- Abbreviation: NM
- Leader: Vladan Glišić
- Founder: Vladan Glišić
- Founded: 3 November 2015
- Split from: Dveri
- Ideology: Serbian nationalism Social conservatism Hard Euroscepticism
- Political position: Right-wing to far-right
- National affiliation: SPAS (2018-2020), NM–SSZ (since 2021)
- Colours: Red Blue Light blue White
- National Assembly: 0 / 250

Website
- narodnamreza.com

= National Network (Serbia) =

Political organization in Serbia

The National Network (Народна мрежа; NM) is a political organization created by Vladan Glišić after leaving the Dveri movement. In 2018–2020, the organization was affiliated with the Serbian Patriotic Alliance.

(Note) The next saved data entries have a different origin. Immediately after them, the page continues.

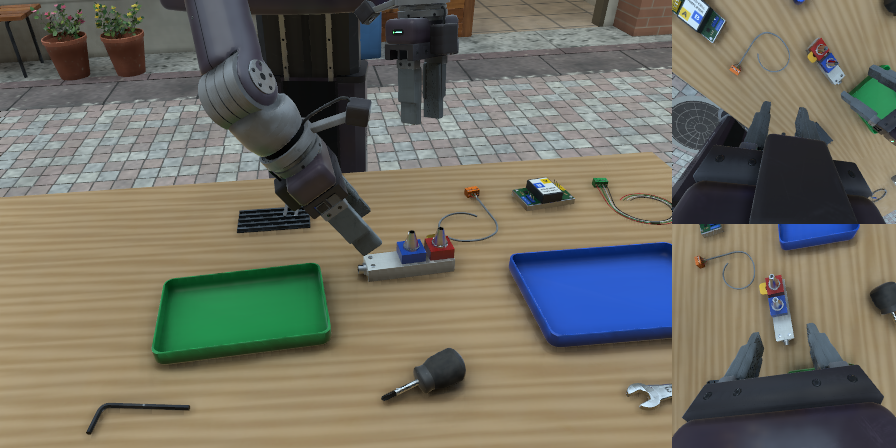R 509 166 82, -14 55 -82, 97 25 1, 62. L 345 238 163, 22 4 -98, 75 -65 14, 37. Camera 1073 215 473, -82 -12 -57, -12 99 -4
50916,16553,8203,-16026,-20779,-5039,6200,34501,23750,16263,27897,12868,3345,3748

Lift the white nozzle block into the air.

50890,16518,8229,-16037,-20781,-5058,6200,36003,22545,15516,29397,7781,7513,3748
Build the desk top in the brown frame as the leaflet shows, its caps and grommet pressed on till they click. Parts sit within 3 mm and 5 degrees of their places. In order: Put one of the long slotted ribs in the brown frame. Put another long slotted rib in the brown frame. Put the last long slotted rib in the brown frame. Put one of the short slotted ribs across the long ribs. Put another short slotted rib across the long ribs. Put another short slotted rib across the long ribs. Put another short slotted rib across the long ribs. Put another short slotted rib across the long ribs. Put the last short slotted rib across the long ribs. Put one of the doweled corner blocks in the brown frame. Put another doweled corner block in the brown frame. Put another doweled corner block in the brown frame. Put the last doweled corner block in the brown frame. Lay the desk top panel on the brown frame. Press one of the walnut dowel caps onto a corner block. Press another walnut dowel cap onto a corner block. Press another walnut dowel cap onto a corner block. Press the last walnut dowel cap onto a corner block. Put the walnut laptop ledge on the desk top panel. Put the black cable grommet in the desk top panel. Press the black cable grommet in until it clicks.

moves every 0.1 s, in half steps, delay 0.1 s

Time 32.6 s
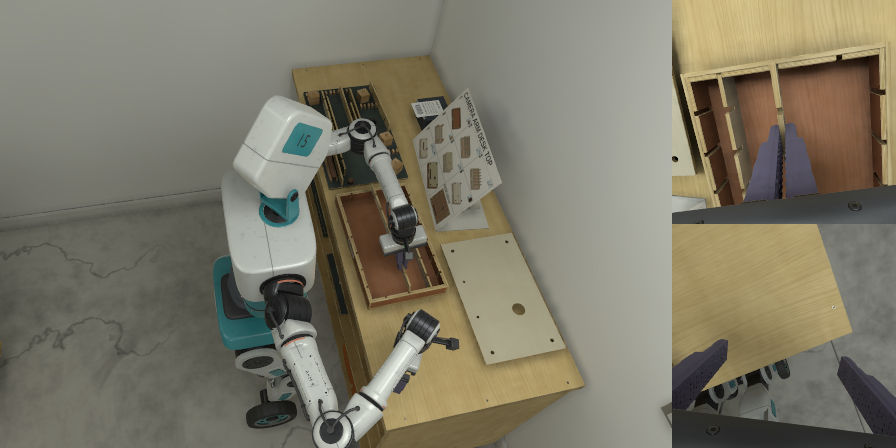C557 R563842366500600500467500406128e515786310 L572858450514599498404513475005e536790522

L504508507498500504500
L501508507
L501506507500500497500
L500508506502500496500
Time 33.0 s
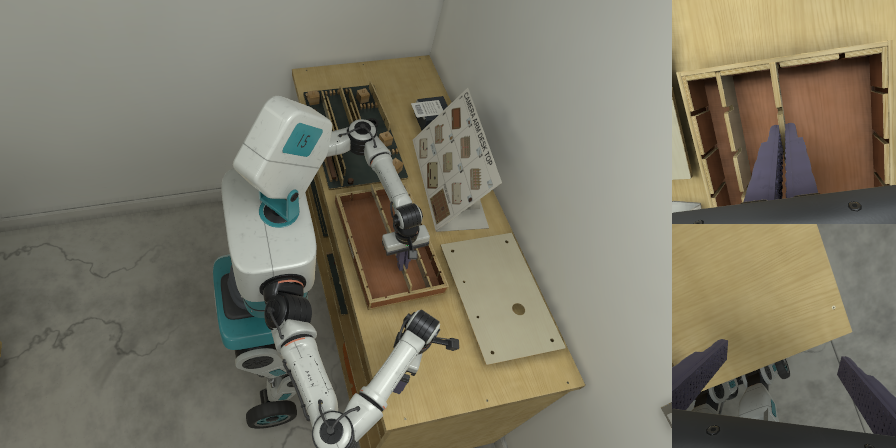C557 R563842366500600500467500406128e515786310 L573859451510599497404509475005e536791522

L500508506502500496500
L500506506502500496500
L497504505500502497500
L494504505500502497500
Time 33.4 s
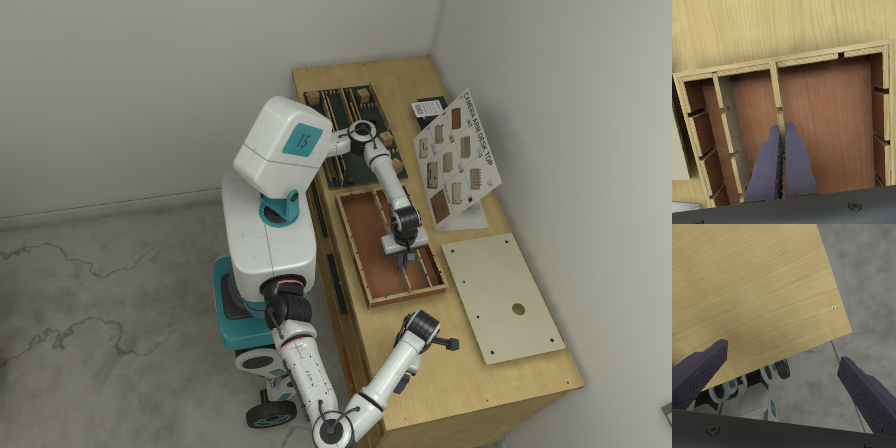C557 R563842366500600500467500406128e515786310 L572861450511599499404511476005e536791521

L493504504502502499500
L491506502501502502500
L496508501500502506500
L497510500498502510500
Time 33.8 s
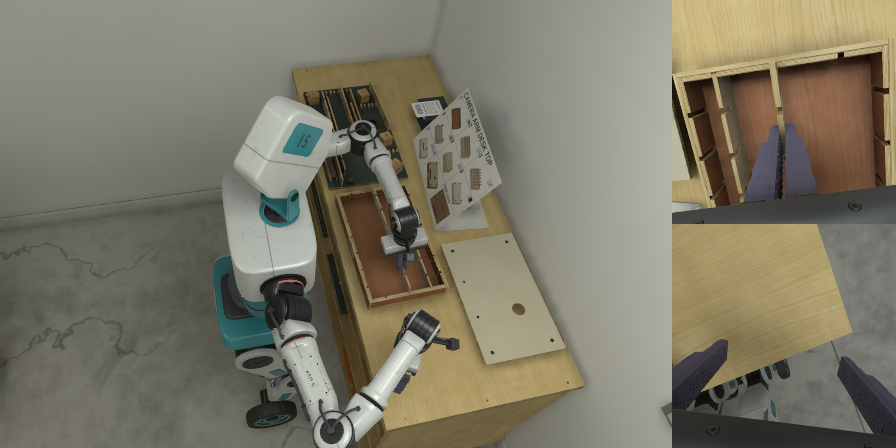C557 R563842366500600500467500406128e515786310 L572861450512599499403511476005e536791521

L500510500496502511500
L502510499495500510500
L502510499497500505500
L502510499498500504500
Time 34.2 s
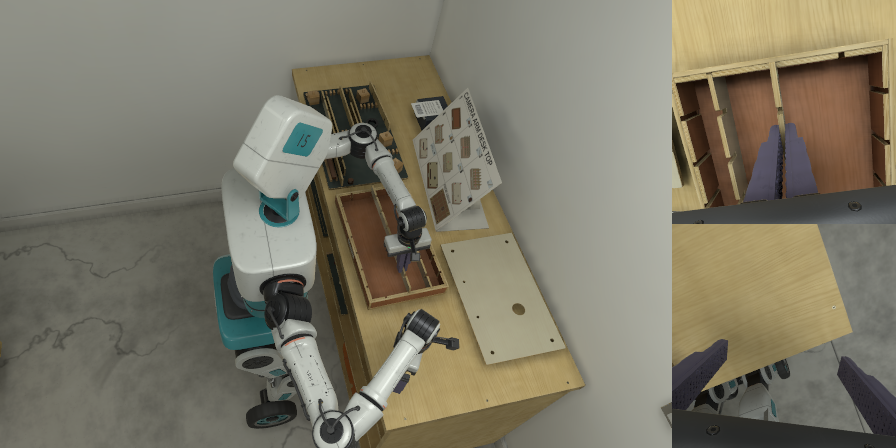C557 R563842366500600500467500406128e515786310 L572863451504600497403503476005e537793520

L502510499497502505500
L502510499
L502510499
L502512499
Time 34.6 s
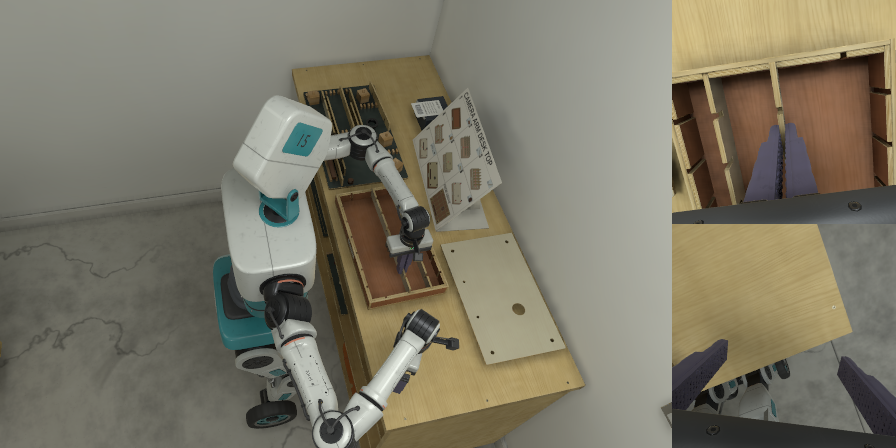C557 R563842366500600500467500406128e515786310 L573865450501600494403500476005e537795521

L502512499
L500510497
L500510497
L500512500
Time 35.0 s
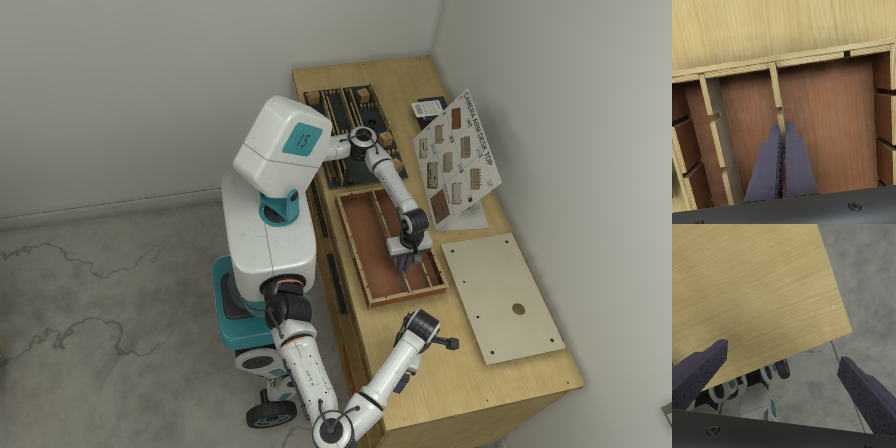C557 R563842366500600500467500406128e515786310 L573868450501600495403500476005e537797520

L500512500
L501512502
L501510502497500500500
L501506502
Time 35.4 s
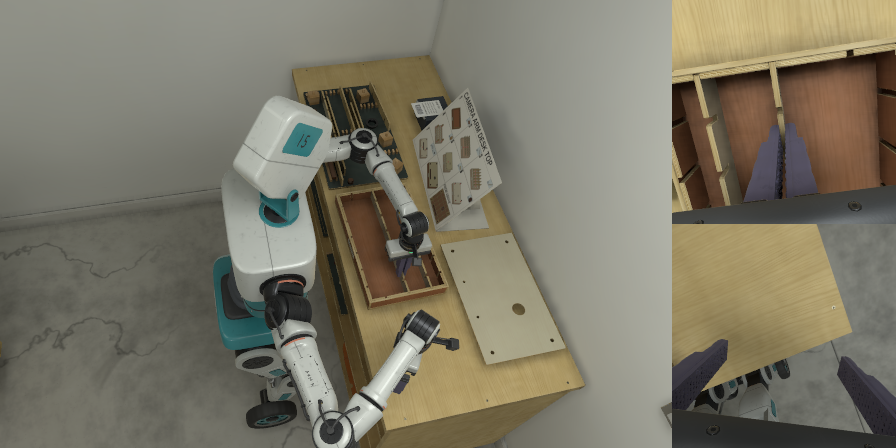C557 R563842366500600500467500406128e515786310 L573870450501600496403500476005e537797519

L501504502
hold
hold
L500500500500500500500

The movement took part in the 2016 parliamentary election as part of the National Alliance coalition, but gained only 0.46% of the vote and did not enter to parliament.

The movement opposes the government of Aleksandar Vucic, and calls for the creation of a united pre-election opposition front.

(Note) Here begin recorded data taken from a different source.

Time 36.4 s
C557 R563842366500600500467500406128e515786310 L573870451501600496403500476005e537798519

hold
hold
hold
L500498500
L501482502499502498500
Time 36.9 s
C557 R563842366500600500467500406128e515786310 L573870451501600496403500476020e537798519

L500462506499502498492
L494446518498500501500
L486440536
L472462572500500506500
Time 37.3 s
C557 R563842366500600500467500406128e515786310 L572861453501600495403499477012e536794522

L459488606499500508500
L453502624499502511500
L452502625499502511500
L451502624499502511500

At the end of 2020, the movement planned to take part in the creation of a broad right-wing coalition of the Serbian opposition, along with the POKS, DSS and SSZ, however, the idea of a coalition is thrown out and the DSS has formed its own coalition with the POKS, called National Democratic Alternative.

National Network signed a cooperation agreement with the far-right Serbian Party Oathkeepers in February 2021.